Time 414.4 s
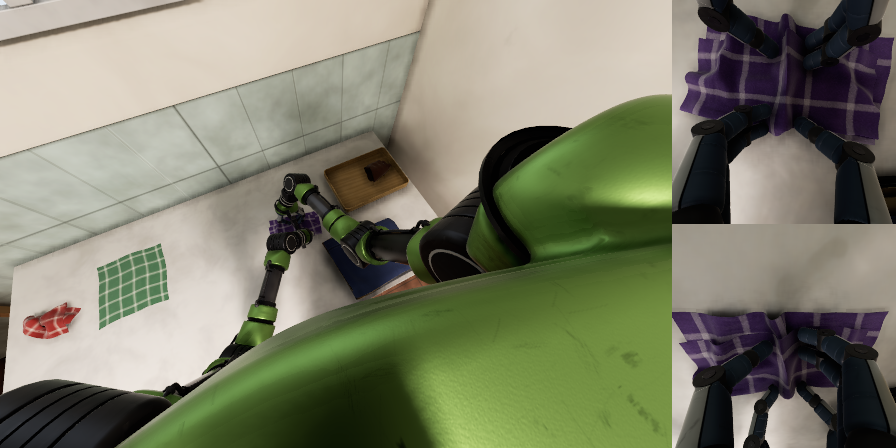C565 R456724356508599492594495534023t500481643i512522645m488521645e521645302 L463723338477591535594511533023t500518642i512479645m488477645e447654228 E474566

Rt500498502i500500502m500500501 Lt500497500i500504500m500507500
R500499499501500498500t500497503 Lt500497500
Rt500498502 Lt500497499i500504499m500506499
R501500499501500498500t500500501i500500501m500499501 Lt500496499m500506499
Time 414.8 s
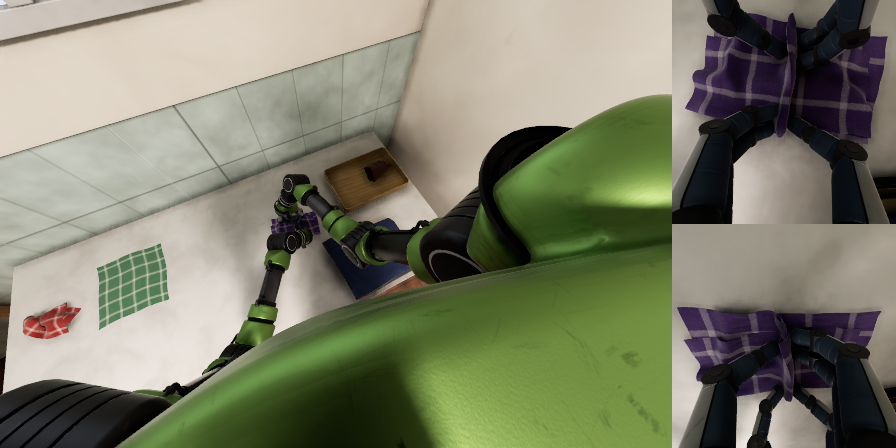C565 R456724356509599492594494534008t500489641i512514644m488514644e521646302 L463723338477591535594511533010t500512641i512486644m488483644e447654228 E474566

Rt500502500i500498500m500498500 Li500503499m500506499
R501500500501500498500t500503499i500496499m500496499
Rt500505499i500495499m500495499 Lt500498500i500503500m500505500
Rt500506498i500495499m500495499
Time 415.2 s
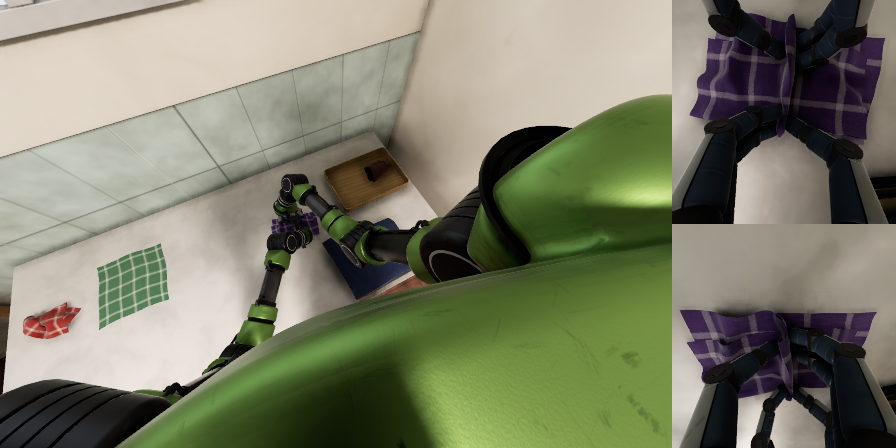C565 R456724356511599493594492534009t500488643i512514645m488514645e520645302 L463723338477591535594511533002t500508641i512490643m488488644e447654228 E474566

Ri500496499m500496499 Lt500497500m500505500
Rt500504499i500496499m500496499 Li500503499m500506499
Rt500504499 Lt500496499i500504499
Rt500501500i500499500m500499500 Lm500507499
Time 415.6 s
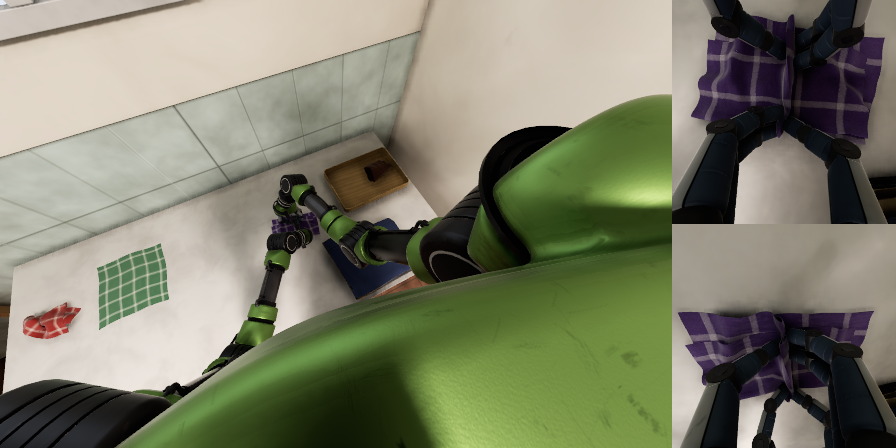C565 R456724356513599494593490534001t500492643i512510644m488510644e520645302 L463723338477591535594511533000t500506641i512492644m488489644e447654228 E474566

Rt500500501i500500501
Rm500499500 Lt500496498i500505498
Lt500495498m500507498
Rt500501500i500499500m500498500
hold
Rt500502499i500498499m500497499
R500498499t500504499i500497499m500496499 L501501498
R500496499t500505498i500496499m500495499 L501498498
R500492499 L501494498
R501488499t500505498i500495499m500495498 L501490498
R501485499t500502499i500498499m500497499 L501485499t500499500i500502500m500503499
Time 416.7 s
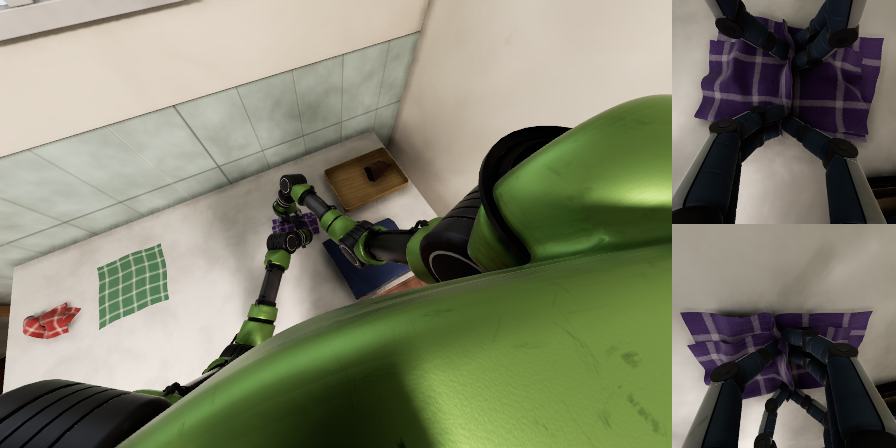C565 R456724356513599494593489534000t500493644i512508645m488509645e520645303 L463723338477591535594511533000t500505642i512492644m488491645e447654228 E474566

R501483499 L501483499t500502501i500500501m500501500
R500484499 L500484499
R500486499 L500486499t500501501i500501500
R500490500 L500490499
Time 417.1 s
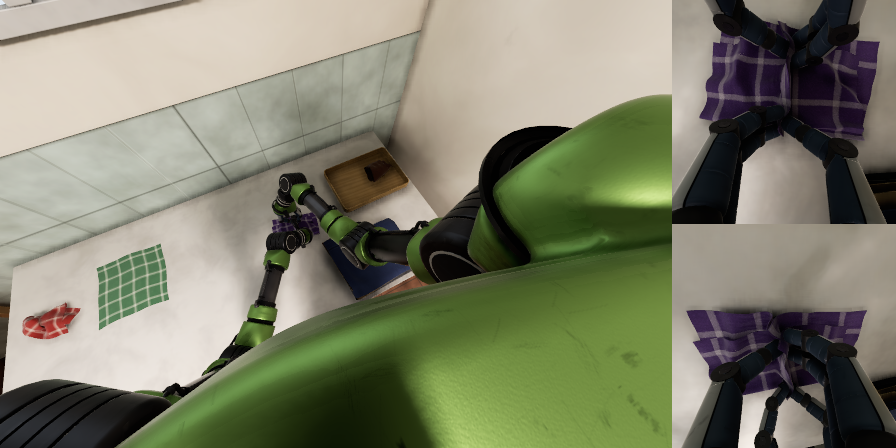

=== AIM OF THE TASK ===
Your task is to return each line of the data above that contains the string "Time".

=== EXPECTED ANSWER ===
Time 414.4 s
Time 414.8 s
Time 415.2 s
Time 415.6 s
Time 416.7 s
Time 417.1 s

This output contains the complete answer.